Suara lirih yang hingga sekarang masih
membeku dalam suasana malam kamar ku, menjadi satu bersama hembusan angin yang
menerobos masuk melalui jendela, seakan tak bisa ku hindarkan dari telinga ku.
Bahwa aku masih terbiasa dengan suara ujung telepon yang setiap saat kau
hantarkan dengan berbagai alasan, entah sekedar mengingatkan makan, minum obat,
sholat, dan hal kecil lain nya.
Sikap bijak dan kedewasaan mu, tak lantas menjadikan ku luruh
dengan segala tingkah laku mu. Tubuh
perkasa, dengan seragam coklat serta cabaret biru yang selalu menjadi
kebanggaan ku, mengilhami pembawaan mu yang begitu mengagumkan. Apapun tentang
kau, menjadi begitu manis dan menarik untuk diperbincangkan.

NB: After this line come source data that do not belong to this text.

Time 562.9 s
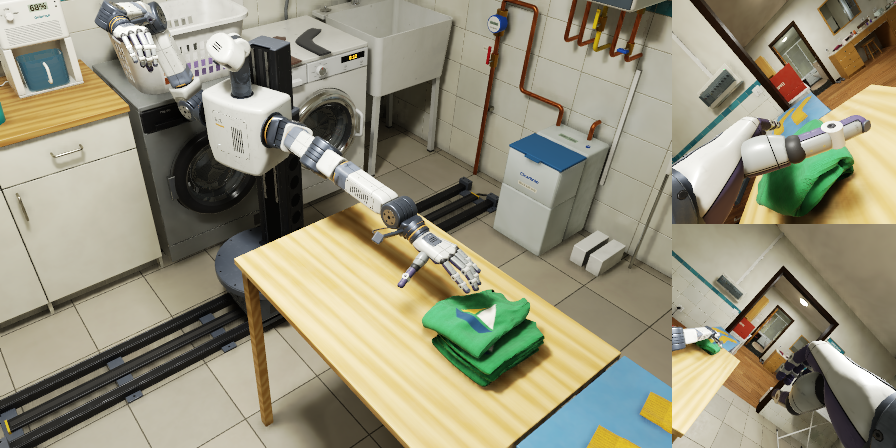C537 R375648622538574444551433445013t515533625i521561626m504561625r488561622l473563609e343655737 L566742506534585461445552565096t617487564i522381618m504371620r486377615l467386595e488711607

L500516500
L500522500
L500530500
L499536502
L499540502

Namun, menjadi masalah besar ketika aku menuntut waktu mu lebih
dari waktu dinas mu. Aku sangat bodoh dan tak mengerti. Hal apa yang menjadikan
ku seegois ini. Aku tak pernah sangka kau bahkan memarahi ku ditengah malam
seperti itu. Kau menggunakan kalimat-kalimat yang sebelum nya tak pernah ku
dengar bahkan dari orang tua ku sendiri. Kau membentak dan begitu kasar. Sikap
lembut yang pernah aku harapkan dari anggota polri seperti mu ternyata hanya
berwujud dalam bayayangan ku saja.
Bukankah malam itu aku hanya sekali menggangu waktu patroli mu?
Namun hingga sampai kau tak menggunakan hati dan perasaan mu untuk memarahi ku.
Entah kau atau memang aku yang keterlaluan. Suara lirih yang selalu aku dengar
setiap malam berubah seketika menjadi suara keras tak berperasaan.
Hentakan emosi yang berhasil menghentikan aliran darah ku dalam
sepenggal waktu itu, membuat ku diam tak berucap satu kata pun. Batas pandangan
ku hingga tak mampu melebihi sejengkal jari. Hela napas semakin kuat tak biasa.
Tetesan air yang menghangat dipipi pun tak lantas menjadi deras. Sebegitu
sensitive nya kau, semarah itu kau demi membela profesi mu. Hal itu benar,
tetapi aku tak membenarkan sikap mu terhadap ku.
Seharusnya, kau tak perlu repot-repot membuatku jatuh hati.
Semua terasa percuma dan untuk apa? Kau bahkan dengan mudah menjahit luka hati
lalu kemudian mencabik kembali menjadi serpihan usang tak bertuan. Kau pergi dengan
satu pertanyaan yang mungkin belum sempat kau luruskan. Trimakasi dan maaf mas!